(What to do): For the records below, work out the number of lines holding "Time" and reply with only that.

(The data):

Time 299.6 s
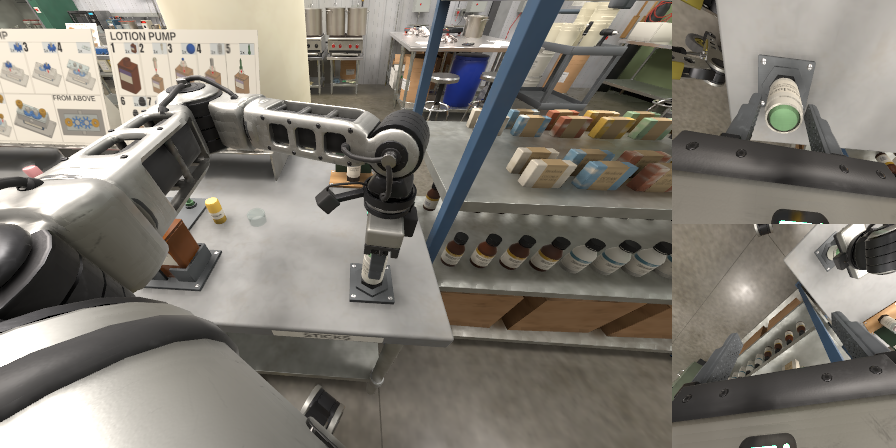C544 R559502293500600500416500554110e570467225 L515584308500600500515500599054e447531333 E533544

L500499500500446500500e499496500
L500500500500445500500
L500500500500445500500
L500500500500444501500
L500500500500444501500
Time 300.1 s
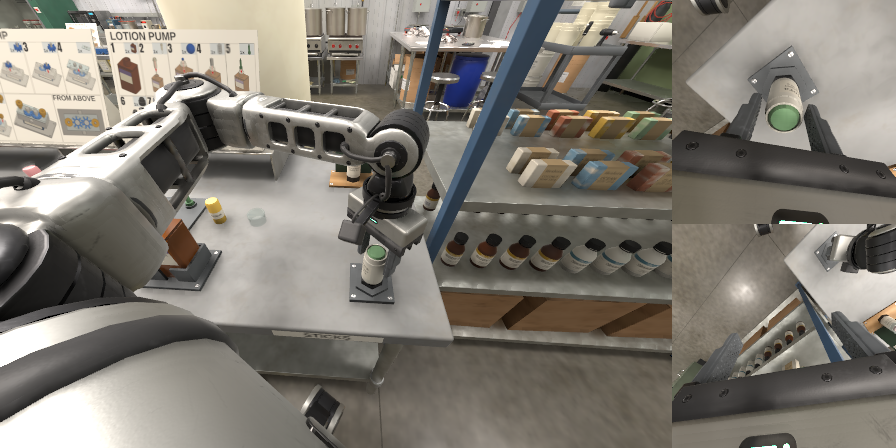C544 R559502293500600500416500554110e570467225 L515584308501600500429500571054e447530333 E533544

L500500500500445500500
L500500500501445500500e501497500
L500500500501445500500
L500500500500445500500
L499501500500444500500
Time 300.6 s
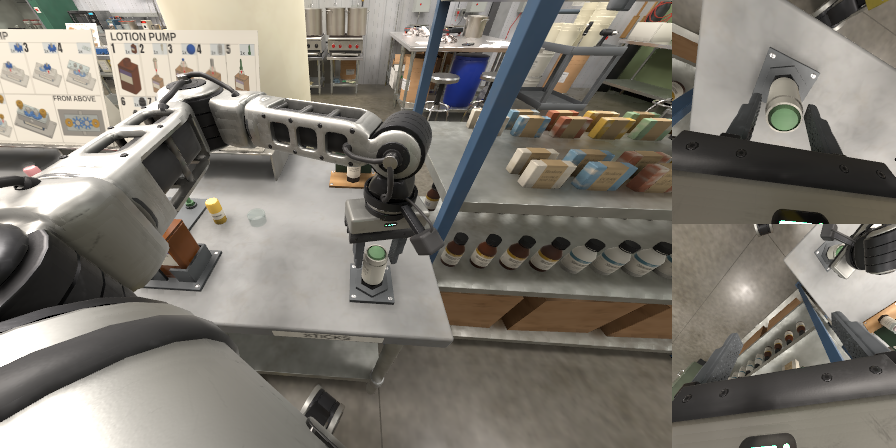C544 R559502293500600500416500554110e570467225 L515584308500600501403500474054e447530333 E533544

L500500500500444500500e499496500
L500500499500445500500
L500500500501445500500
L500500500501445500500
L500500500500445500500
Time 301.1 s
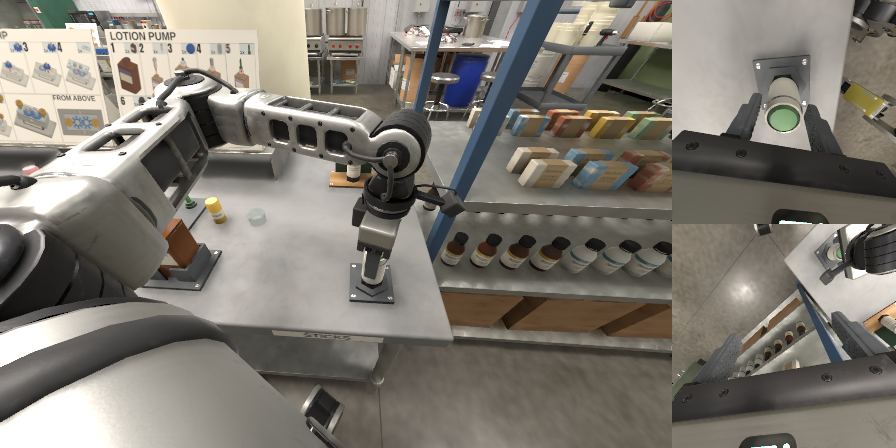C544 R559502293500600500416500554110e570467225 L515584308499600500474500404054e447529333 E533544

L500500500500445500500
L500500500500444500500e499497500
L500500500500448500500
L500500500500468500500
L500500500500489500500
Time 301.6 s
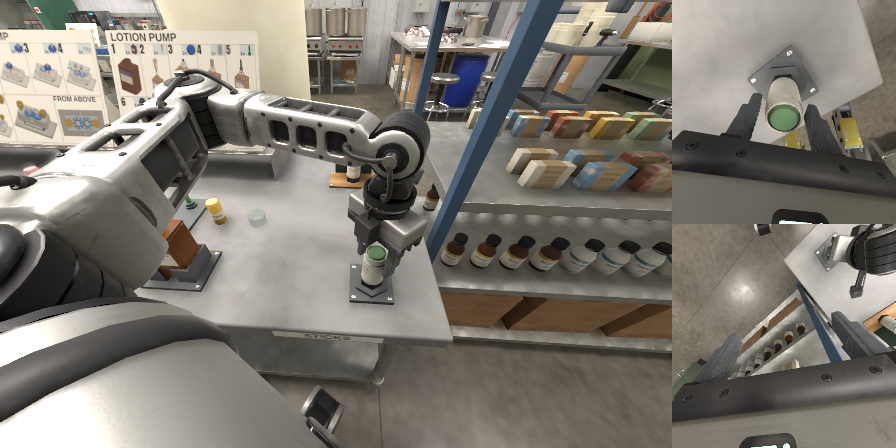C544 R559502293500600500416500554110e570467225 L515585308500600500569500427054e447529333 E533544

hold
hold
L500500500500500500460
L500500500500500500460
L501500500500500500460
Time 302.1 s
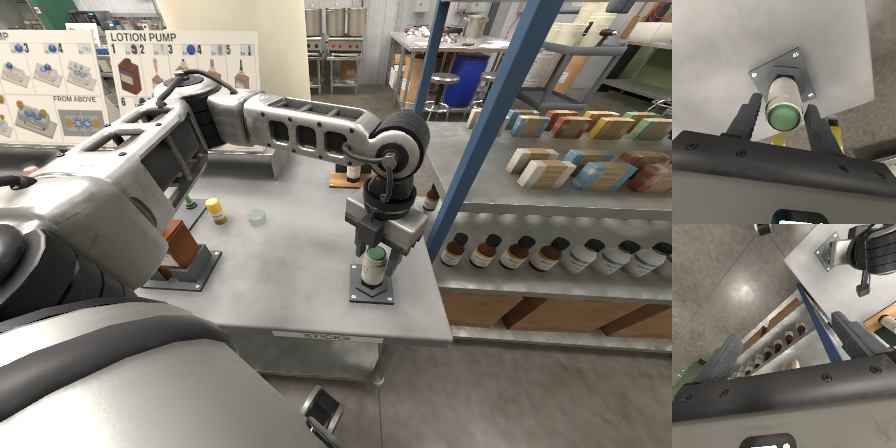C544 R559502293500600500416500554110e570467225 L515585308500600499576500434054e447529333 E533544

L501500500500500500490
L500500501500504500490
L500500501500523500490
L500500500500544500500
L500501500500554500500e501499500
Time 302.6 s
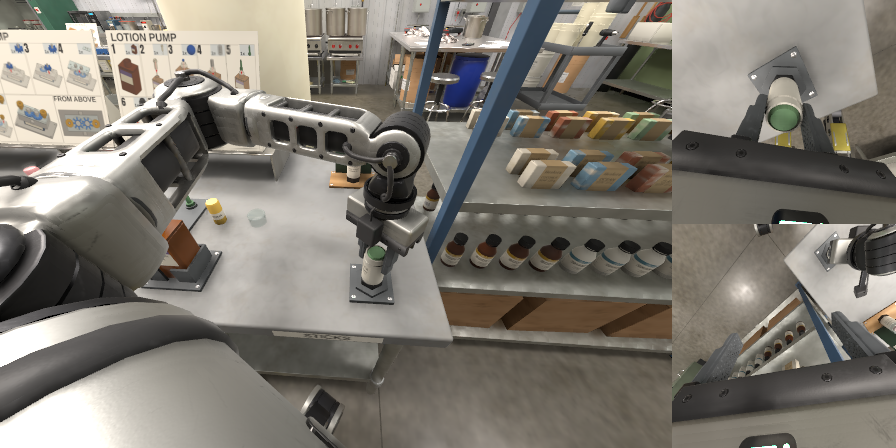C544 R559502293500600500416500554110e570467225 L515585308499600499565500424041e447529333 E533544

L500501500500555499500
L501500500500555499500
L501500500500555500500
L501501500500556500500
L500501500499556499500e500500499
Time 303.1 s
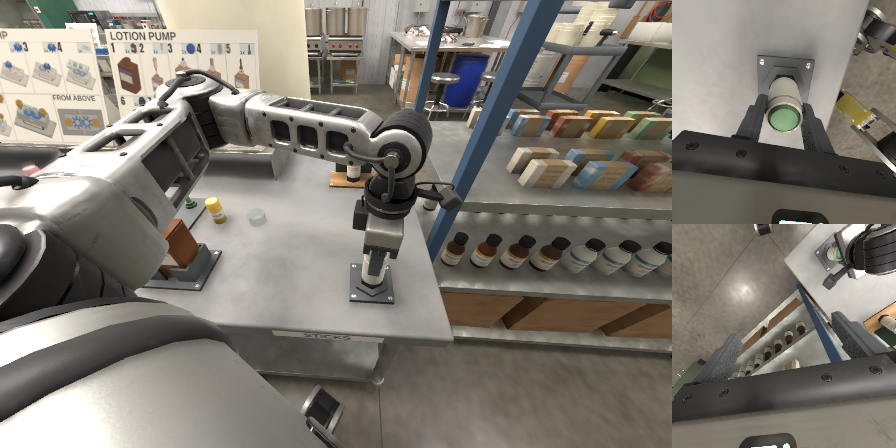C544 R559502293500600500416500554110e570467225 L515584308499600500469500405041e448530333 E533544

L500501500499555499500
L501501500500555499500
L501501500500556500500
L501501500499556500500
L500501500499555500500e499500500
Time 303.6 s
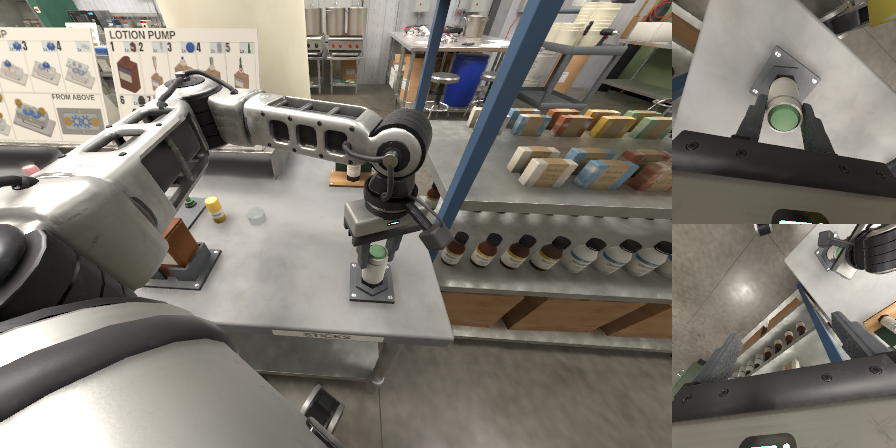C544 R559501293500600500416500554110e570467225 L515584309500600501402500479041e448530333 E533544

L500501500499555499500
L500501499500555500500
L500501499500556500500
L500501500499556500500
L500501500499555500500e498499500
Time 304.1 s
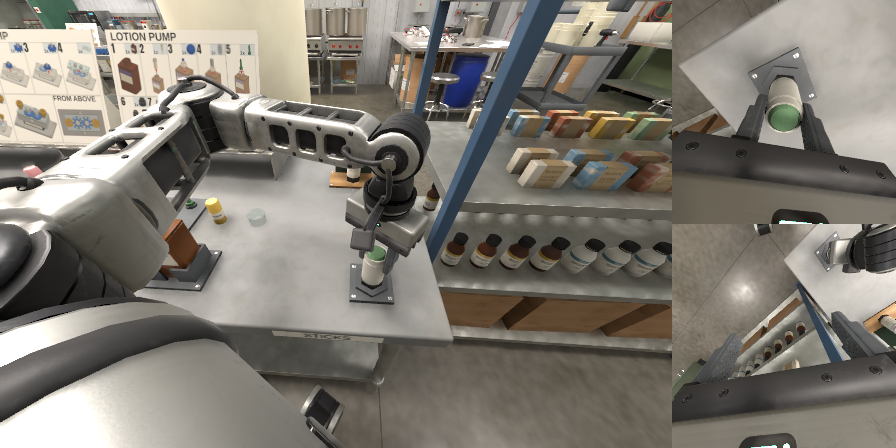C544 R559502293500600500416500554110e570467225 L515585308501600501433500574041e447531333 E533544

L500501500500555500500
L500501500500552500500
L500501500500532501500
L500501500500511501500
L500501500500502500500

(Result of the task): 10